Les conflits sont actuellement l’image la plus forte que nous envoie l’Afrique – surtout l’Afrique sub-saharienne à laquelle s’attache essentiellement notre dossier, et cette image en suscite d’autres aussi négatives. Si l’on ajoute à une violence endémique et dispersée les atteintes massives au droit humanitaire, la pauvreté et le sous-développement, les catastrophes naturelles, l’expansion du Sida, la dictature ou la défaillance des autorités politiques et la prédation économique, ne pourrait-on parler des sept plaies de l’Afrique ? Dès l’accession à l’indépendance, René Dumont la considérait mal partie. On a parfois aujourd’hui l’impression d’un continent perdu, dont on pourrait écrire un précis de décomposition.
Image sans doute grossière et trompeuse, qui ignore la vitalité du continent, qui ne tient pas compte de sa richesse en hommes, de l’abondance de ses ressources, de sa faculté de régénération après les crises.

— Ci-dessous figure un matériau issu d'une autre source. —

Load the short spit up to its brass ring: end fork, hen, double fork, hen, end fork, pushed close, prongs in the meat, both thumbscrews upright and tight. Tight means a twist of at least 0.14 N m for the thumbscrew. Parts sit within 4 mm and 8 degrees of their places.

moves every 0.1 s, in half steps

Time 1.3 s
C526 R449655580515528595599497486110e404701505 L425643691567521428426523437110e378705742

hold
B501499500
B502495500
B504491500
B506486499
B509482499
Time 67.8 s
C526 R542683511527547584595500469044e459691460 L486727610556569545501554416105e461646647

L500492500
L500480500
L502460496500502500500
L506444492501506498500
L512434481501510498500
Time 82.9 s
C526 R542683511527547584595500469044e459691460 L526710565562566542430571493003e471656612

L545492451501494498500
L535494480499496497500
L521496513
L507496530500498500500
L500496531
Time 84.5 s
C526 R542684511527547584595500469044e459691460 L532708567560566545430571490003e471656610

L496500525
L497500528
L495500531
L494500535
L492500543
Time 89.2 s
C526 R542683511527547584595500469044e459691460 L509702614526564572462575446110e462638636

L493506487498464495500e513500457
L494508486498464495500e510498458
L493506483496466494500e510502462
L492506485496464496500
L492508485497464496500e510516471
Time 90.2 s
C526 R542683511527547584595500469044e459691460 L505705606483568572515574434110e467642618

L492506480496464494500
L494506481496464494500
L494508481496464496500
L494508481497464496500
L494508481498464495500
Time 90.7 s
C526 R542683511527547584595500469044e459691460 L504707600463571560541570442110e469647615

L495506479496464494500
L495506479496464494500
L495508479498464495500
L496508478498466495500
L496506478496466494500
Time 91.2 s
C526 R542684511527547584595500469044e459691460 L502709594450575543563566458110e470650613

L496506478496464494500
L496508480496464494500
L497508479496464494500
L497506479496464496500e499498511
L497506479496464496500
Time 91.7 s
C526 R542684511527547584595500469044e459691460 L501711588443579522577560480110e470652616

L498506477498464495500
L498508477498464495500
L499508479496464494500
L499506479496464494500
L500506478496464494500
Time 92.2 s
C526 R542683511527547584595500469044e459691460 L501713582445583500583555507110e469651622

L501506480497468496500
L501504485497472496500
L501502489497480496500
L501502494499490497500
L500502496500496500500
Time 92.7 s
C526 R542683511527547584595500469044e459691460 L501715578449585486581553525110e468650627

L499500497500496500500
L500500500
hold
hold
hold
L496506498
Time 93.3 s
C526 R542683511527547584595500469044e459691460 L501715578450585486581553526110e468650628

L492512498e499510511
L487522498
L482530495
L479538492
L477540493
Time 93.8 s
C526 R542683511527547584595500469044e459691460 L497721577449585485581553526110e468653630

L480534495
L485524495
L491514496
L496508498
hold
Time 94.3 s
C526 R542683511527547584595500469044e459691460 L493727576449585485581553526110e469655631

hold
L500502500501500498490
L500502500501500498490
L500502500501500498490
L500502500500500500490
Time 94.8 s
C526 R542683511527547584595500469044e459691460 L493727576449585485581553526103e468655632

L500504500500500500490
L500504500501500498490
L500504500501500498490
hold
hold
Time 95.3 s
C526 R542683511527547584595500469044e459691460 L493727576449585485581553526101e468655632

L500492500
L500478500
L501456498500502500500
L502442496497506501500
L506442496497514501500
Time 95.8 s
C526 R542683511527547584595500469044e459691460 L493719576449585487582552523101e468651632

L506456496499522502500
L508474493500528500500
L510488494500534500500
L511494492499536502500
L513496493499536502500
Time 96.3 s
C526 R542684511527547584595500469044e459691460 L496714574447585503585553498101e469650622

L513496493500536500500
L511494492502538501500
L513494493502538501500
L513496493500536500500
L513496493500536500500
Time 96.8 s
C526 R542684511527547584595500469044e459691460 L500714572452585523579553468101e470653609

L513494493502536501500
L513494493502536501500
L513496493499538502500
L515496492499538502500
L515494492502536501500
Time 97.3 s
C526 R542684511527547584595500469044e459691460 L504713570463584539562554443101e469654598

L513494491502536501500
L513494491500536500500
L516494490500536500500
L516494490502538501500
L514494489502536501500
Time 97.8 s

Si l’on met les conflits actuels en perspective, ne correspondent-ils pas davantage à une période de transition après l’effacement de la génération dirigeante qui a suivi la décolonisation, en même temps qu’à une mutation de l’implication des puissances extérieures, à un difficile passage vers une nouvelle ère dans laquelle les Africains seront appelés à devenir pleinement maîtres de leurs affaires ?
Certes, pour l’instant c’est plutôt le recours, volontaire ou forcé, à l’aide étrangère, à l’assistance internationale, celle des institutions internationales, celle des ONG, qui dominent. Le tableau qui est ici dressé est sans complaisance. Il marque bien la faiblesse des réactions et des remèdes. Il marque aussi que l’Afrique est à beaucoup d’égards un banc d’essai – pas seulement un laboratoire de la conflictualité, mais aussi des solutions, puisqu’on y a rôdé aussi bien les opérations du maintien ou du rétablissement de la paix des Nations Unies que la création de nouveaux Etats, leur construction ou leur reconstruction.
Les formules de stabilisation sociale, d’identité nationale, de liberté politique et de développement économique restent encore à inventer, et surtout leur adaptation au contexte africain. Il est clair que beaucoup de difficultés tiennent à la faiblesse ou aux défaillances d’Etats jeunes, qui n’ont pas suscité en leur sein de morale collective, d’esprit de service public, clef d’une organisation efficace et d’un développement endogène et autocentré. Dans ces conditions les élites africaines, de plus en plus formées à l’extérieur, tendent à s’expatrier, et cette déperdition humaine ne peut qu’aggraver la situation.
Il n’y a pas qu’en Afrique que se marquent la méfiance et la tendance au repli de chacun sur ses propres intérêts. La laborieuse genèse de la future constitution européenne en est un exemple, naturellement sur un registre pacifique, ou l’obsession sécuritaire aux Etats-Unis, autres thèmes dont traite cette livraison de Questions internationales. La construction européenne demeure cependant l’un des principaux chantiers de recomposition d’un ordre international, cependant que le G 8, autre sujet d’étude, amorce son ouverture aux grands pays du Sud – mais il n’est guère qu’un forum médiatique, et l’on en revient aux images, qui décidément sont devenues des acteurs plus que des reflets des relations internationales.